Language

Language

The reinstatement of Kaurna language and culture in the Port and surrounds brings with it new enthusiasm to rediscover stories of cultural significance.

"My way is bringing it back out of the ground, through the country. There needs to be better recognition of the dreaming track, but the way whitefellas live keeps that dreaming track from being the life of the land, it's a different way of thinking. It's the same as the language, which as been given to us from the ancestors who came out of the ground. So we have continuity through the ground, through the language, we need to fight the ways it's happening or we'll lose our language. White people are bossy and want it to be their way, it's their system, but it's not our way. I understand that and don't want what they're doing to become the Kaurna language, that's not the Kaurna language, it's a constructed language, it doesn't belong to the country. It's the same as dominating things onto the land, it should be done through the nature of interaction, so it's not imposed."
Georgina Williams

"Aboriginal languages have 15 conjugations, the grammar is more complex than English, ours is a high order language and have the ergative case - you have to stipulate who's the doer. So the language is specific, you have to be correct. Traditional people were educated people, we ran conferences, we had a word for conference and a word for ambassador. We had to have a lot of knowledge and were interested in learning a lot of subjects."
Lewis O'Brien

"My way is to bring our language  back out of the ground, through the country. The language has been given to us from the ancestors who came out of the ground.

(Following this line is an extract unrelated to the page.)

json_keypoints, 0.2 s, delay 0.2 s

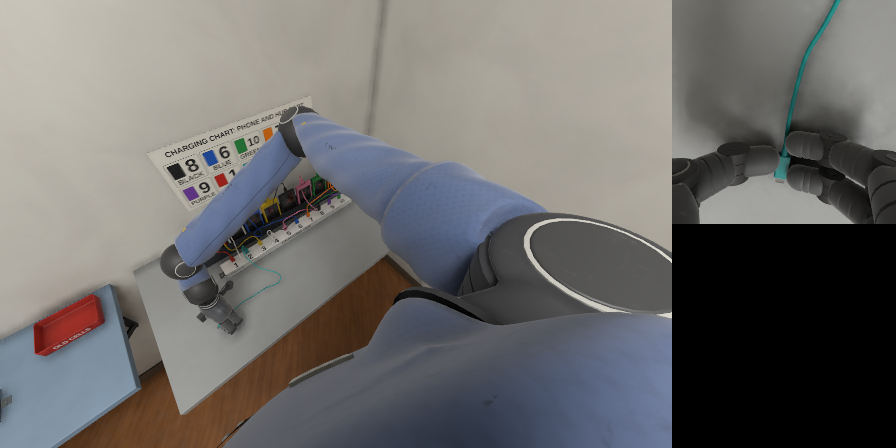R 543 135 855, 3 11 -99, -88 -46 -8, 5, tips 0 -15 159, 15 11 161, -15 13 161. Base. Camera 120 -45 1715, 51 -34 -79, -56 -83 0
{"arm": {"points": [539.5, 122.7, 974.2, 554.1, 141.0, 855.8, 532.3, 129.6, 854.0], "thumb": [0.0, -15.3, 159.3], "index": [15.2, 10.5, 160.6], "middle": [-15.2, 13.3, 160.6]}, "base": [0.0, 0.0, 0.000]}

So we have continuity through the ground, through the language. After years away from our country, we came home to the Kaurna language with that little brown book (Teichelmann, Adelaide Plains Grammar); the people who wrote that were experts with language. The Lutherans kept it for us."
Georgina Williams

"Aunty Josie’s grandparents did not pass on much knowledge of culture, language or genealogy because it was not allowed. The laws of ‘white fellas’ and the demand for land as Adelaide expanded, dispossessed all Kaurna people of their land and forced them into remotely located missions. The forced removal of Indigenous people from their ‘country’ broke up family groups and prevented them from continuing their cultural practices. The establishment of the South Australian Aboriginal Protection Board in 1939 provided very little protection but instead supported practices that denied Indigenous people the sharing of their knowledge resulting in further breakdown of the cultural fabric of Kaurna people."
Kaurna Cultural Heritage Survey

"Some of the mums at Taperoo school didn't want their kids to learn German and Japanese, they wanted us to learn Narrunga and Kaurna. But we didn't know the languages well. We had lived at Narrunga (Yorke Peninsula) so we knew that language better than Kaurna. Since then, there's lots of work that's been done on the Kaurna language being done, that language is growing."